Delhi Battles Millions of Duplicate Records in Government Databases
As government portals and civic databases buckle under years of redundant digital records, Delhi is scrambling to clean up a mess that comparable megacities began fixing years ago.
As government portals and civic databases buckle under years of redundant digital records, Delhi is scrambling to clean up a mess that comparable megacities began fixing years ago.

Delhi's municipal and state government databases contain tens of thousands of duplicate photographic records — property documents, ration card images, voter ID photographs and heritage site inventories — spread across at least four separate agencies that do not talk to each other. The problem is not new, but pressure to fix it has sharpened in 2026 as the Aam Aadmi Party government pushes a digitalisation drive ahead of the next civic election cycle, and as the Delhi Metro Rail Corporation prepares to onboard commuters onto a unified smart-card system tied to biometric data under Phase 4 expansion work along the Janakpuri West–RK Ashram corridor.

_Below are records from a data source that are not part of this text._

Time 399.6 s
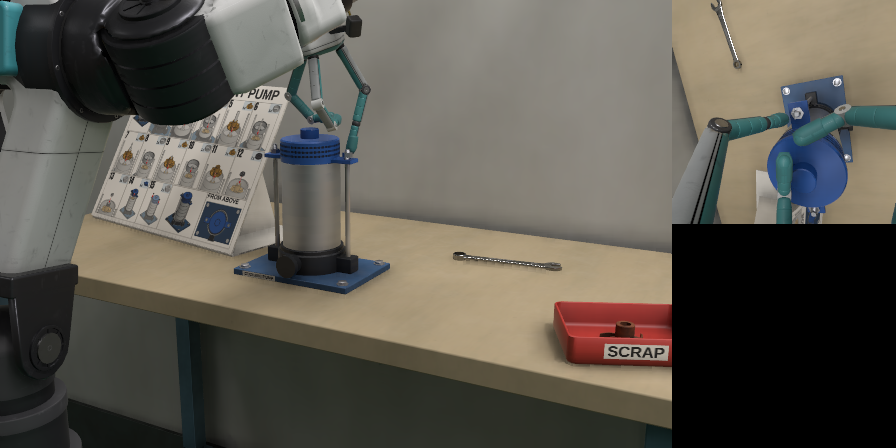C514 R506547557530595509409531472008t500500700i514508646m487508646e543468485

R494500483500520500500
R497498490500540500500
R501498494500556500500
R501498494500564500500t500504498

Why does this matter right now? Duplicate image records create real administrative friction: property title disputes in congested colonies like Shahjahanabad in Old Delhi and Uttam Nagar in the west have been delayed for months when land registry offices pull contradictory photographic evidence stored under different file identifiers in the Delhi Revenue Department's legacy system. Welfare disbursements under the Mukhyamantri Mahila Samman Yojana have reportedly stalled in individual cases because of mismatched beneficiary photographs across the Delhi government's JAM — Jan Dhan, Aadhaar, Mobile — verification pipeline, though the government has not published aggregate data on the scale of disruption.
The comparison with Mumbai is instructive. The Brihanmumbai Municipal Corporation completed a deduplication audit of its property photograph database in March 2025, contracting the work to the National Informatics Centre at a cost the BMC placed on public record at roughly ₹4.2 crore. London's Government Digital Service published a cross-departmental image deduplication standard in 2022 that required all borough councils to adopt perceptual hashing — a technique that flags visually similar images without storing additional copies — by January 2024. São Paulo's Prefeitura launched a similar programme through its Secretaria Municipal de Inovação e Tecnologia in late 2023, targeting duplicates inside its urban planning cadastre ahead of a major zoning reform.
Delhi has no equivalent published timeline or contracted programme. The Delhi e-Governance Society, which sits under the Department of Information Technology and operates the state data centre on Laxmi Nagar's Vikas Marg, has circulated internal proposals for a deduplication framework since at least 2023, according to procurement notices visible in the public tender portal. None have resulted in a awarded contract as of July 2026. The society did not respond to a request for comment sent Thursday.
The Delhi Urban Heritage Foundation, a non-profit that maintains a photographic archive of monuments in areas including Mehrauli and Nizamuddin, ran its own internal deduplication exercise in 2024 using open-source tools and found that roughly 30 percent of the images in its 80,000-photograph archive were exact or near-exact duplicates consuming unnecessary server storage. The experience illustrated both the scale of the problem and the relative accessibility of off-the-shelf solutions — tools that municipal agencies have been slow to adopt.
Three practical steps define what cities that have moved ahead look like. First, they set a single nodal agency — not four competing directorates — to own the deduplication mandate. Second, they publish a data standard so that images ingested from new sources are hash-checked on entry rather than retrospectively cleaned. Third, they attach a budget line and a deadline to the work rather than leaving it inside a broader digitalisation aspiration.
For Delhi, the Phase 4 Metro expansion creates a forcing function. The DMRC has set an internal target of integrating its smart-card customer database with the state's OneDelhi app by the time the Janakpuri West–RK Ashram Marg stretch opens, a date the corporation has indicated falls in late 2027. Duplicate photographs in the identity layer of that integration will cause exactly the kind of card-rejection errors at Rohini sector stations and Dwarka interchange points that erode public trust in the system far more visibly than a slow land registry. Fixing the backend now, before millions of new commuter records are added, costs a fraction of what a post-launch cleanup would require. Mumbai learned that lesson. Delhi still has a narrow window to act before it has to relearn it the hard way.